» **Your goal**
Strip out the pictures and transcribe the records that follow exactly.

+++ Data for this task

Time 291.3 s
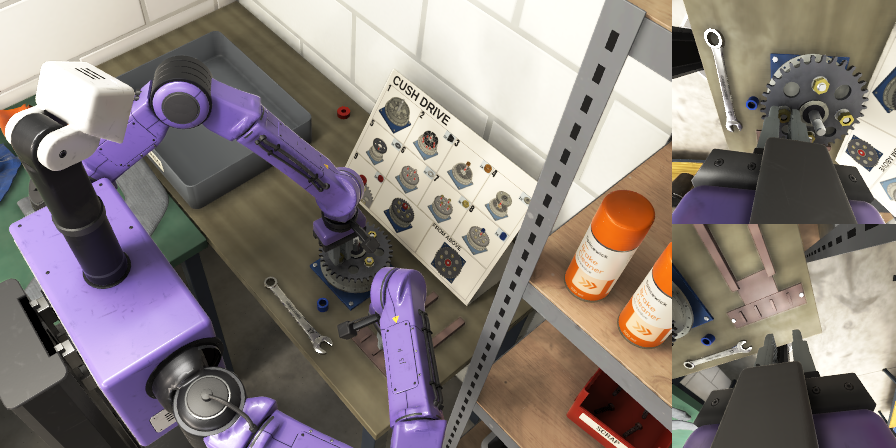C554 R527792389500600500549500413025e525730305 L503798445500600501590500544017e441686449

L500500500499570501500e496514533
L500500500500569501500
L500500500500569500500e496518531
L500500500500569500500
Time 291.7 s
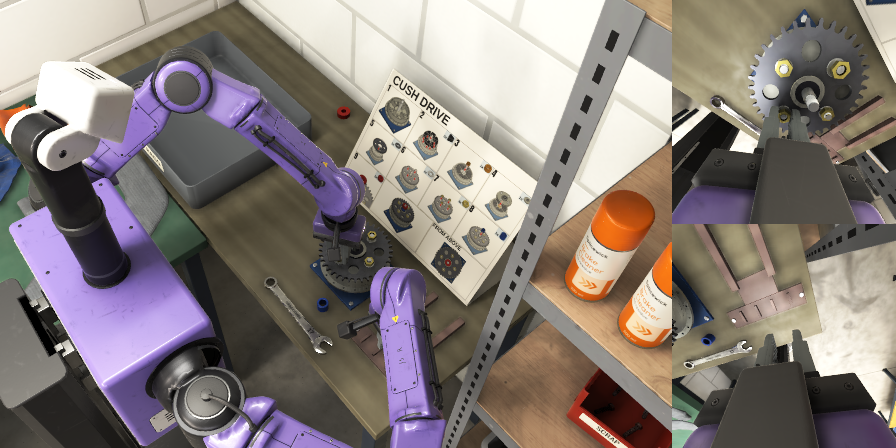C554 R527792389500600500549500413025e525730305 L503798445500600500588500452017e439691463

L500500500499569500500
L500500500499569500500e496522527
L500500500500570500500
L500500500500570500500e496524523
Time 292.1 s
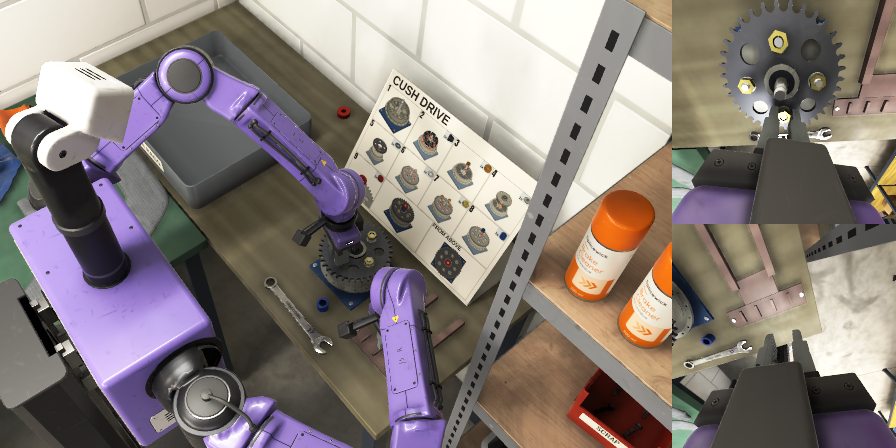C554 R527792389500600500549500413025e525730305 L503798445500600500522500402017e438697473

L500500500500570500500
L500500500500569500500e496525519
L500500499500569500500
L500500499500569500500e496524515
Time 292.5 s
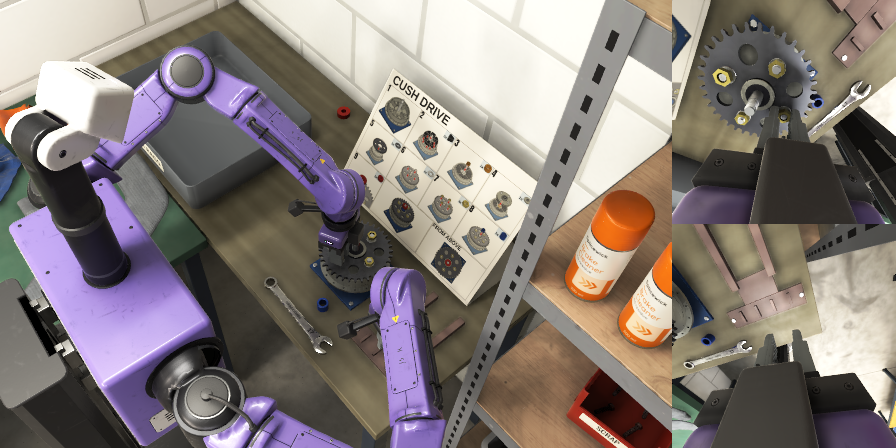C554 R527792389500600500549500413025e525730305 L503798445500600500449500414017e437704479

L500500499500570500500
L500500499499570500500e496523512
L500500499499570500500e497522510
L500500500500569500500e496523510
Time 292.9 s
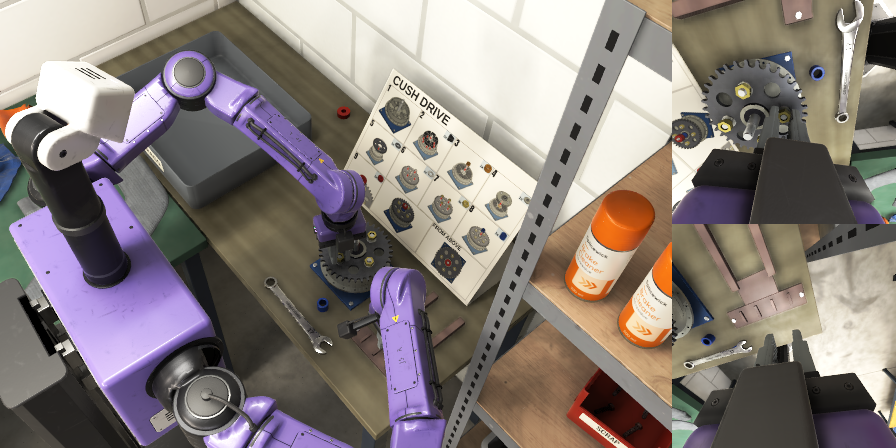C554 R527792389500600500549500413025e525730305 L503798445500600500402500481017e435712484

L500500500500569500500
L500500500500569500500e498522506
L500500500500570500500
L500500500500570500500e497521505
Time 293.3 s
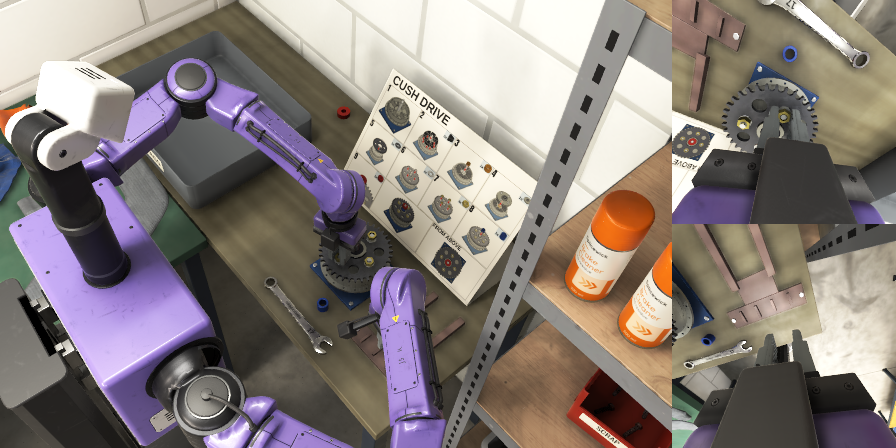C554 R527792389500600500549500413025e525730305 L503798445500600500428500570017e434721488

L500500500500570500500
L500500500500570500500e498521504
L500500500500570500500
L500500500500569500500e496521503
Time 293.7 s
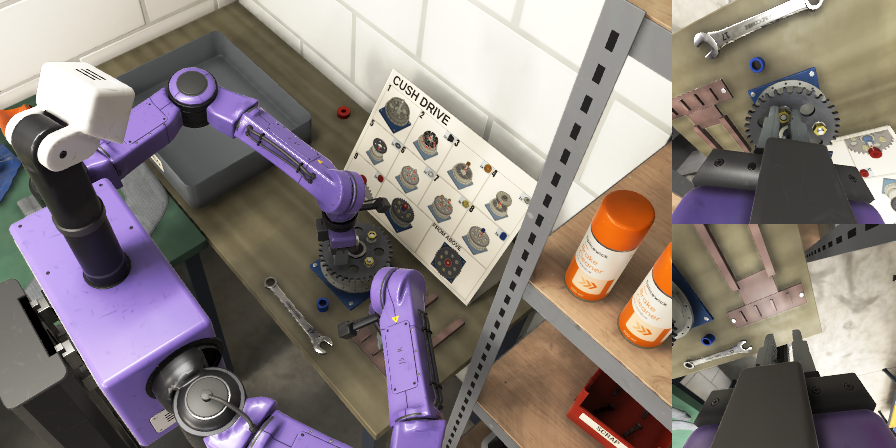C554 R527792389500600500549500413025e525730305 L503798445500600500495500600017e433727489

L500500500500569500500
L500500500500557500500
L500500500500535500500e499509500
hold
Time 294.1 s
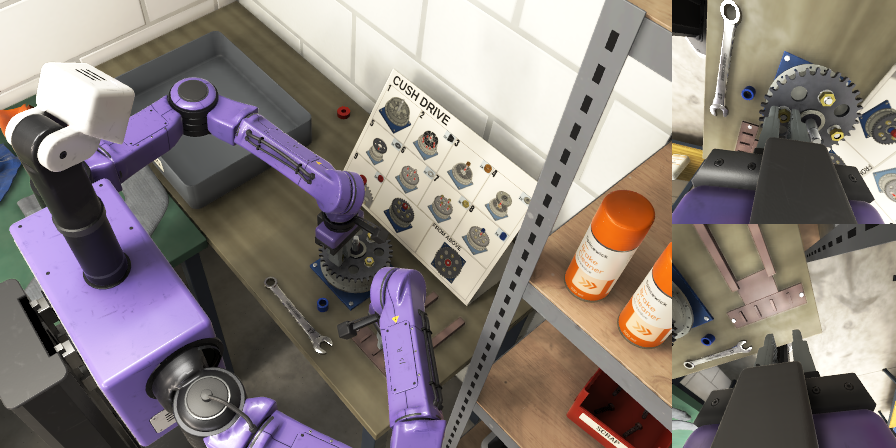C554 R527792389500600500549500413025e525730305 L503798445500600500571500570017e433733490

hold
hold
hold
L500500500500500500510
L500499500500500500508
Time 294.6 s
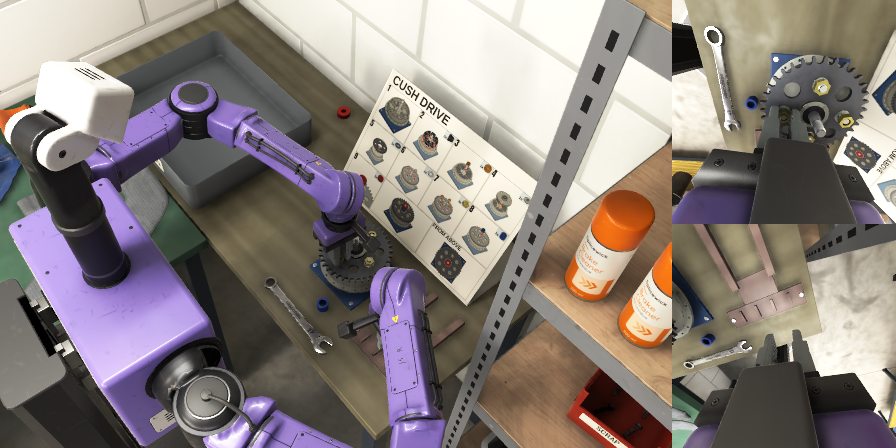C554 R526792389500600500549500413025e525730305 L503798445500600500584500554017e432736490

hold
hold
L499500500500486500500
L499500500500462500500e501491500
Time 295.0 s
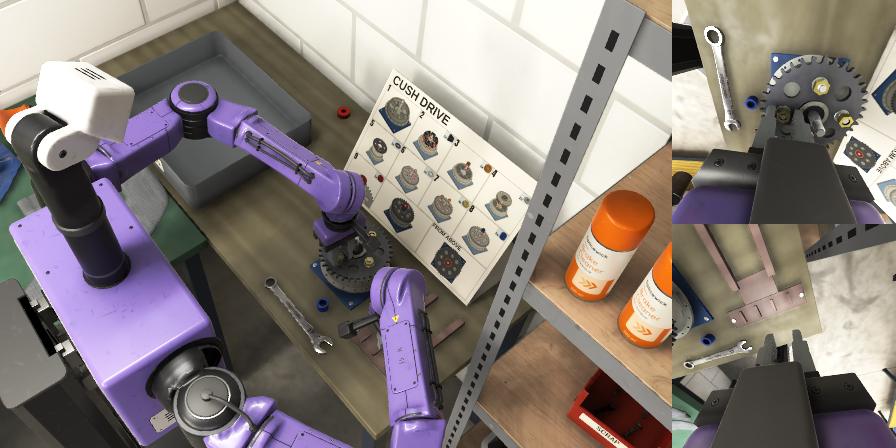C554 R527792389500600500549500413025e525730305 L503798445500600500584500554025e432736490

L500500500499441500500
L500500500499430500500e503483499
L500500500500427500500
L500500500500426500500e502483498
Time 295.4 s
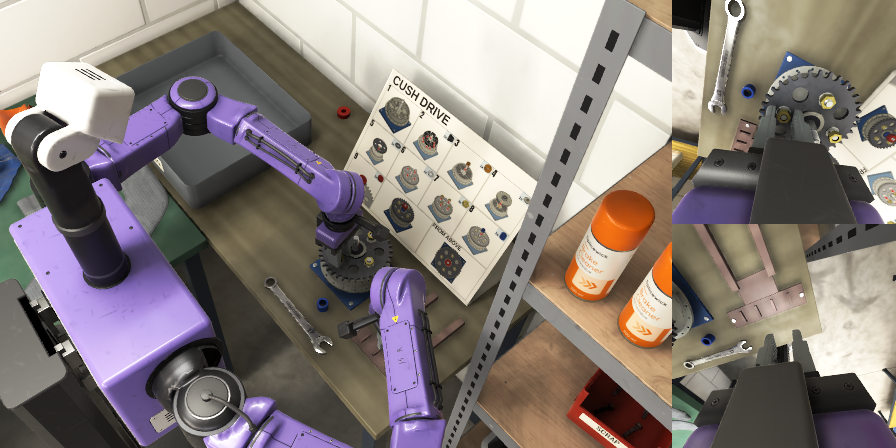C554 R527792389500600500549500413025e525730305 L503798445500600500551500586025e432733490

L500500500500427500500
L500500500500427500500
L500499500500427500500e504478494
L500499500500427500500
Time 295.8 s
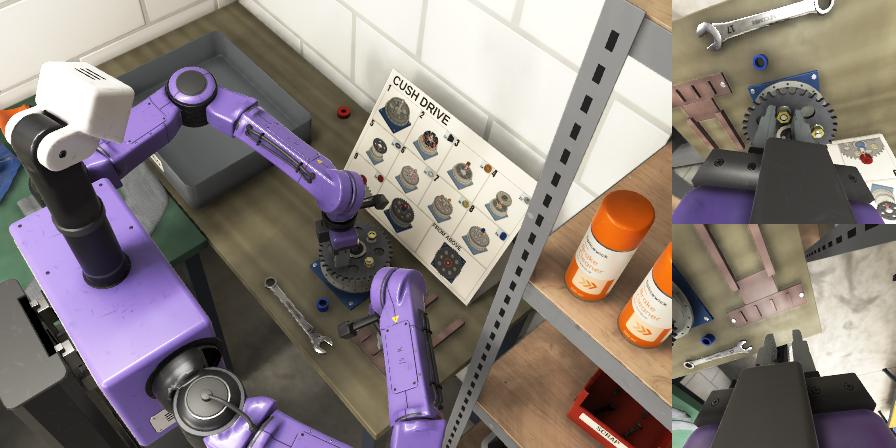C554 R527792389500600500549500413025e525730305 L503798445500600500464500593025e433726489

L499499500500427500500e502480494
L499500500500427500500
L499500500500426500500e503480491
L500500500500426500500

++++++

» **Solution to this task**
Time 291.3 s
C554 R527792389500600500549500413025e525730305 L503798445500600501590500544017e441686449

L500500500499570501500e496514533
L500500500500569501500
L500500500500569500500e496518531
L500500500500569500500
Time 291.7 s
C554 R527792389500600500549500413025e525730305 L503798445500600500588500452017e439691463

L500500500499569500500
L500500500499569500500e496522527
L500500500500570500500
L500500500500570500500e496524523
Time 292.1 s
C554 R527792389500600500549500413025e525730305 L503798445500600500522500402017e438697473

L500500500500570500500
L500500500500569500500e496525519
L500500499500569500500
L500500499500569500500e496524515
Time 292.5 s
C554 R527792389500600500549500413025e525730305 L503798445500600500449500414017e437704479

L500500499500570500500
L500500499499570500500e496523512
L500500499499570500500e497522510
L500500500500569500500e496523510
Time 292.9 s
C554 R527792389500600500549500413025e525730305 L503798445500600500402500481017e435712484

L500500500500569500500
L500500500500569500500e498522506
L500500500500570500500
L500500500500570500500e497521505
Time 293.3 s
C554 R527792389500600500549500413025e525730305 L503798445500600500428500570017e434721488

L500500500500570500500
L500500500500570500500e498521504
L500500500500570500500
L500500500500569500500e496521503
Time 293.7 s
C554 R527792389500600500549500413025e525730305 L503798445500600500495500600017e433727489

L500500500500569500500
L500500500500557500500
L500500500500535500500e499509500
hold
Time 294.1 s
C554 R527792389500600500549500413025e525730305 L503798445500600500571500570017e433733490

hold
hold
hold
L500500500500500500510
L500499500500500500508
Time 294.6 s
C554 R526792389500600500549500413025e525730305 L503798445500600500584500554017e432736490

hold
hold
L499500500500486500500
L499500500500462500500e501491500
Time 295.0 s
C554 R527792389500600500549500413025e525730305 L503798445500600500584500554025e432736490

L500500500499441500500
L500500500499430500500e503483499
L500500500500427500500
L500500500500426500500e502483498
Time 295.4 s
C554 R527792389500600500549500413025e525730305 L503798445500600500551500586025e432733490

L500500500500427500500
L500500500500427500500
L500499500500427500500e504478494
L500499500500427500500
Time 295.8 s
C554 R527792389500600500549500413025e525730305 L503798445500600500464500593025e433726489

L499499500500427500500e502480494
L499500500500427500500
L499500500500426500500e503480491
L500500500500426500500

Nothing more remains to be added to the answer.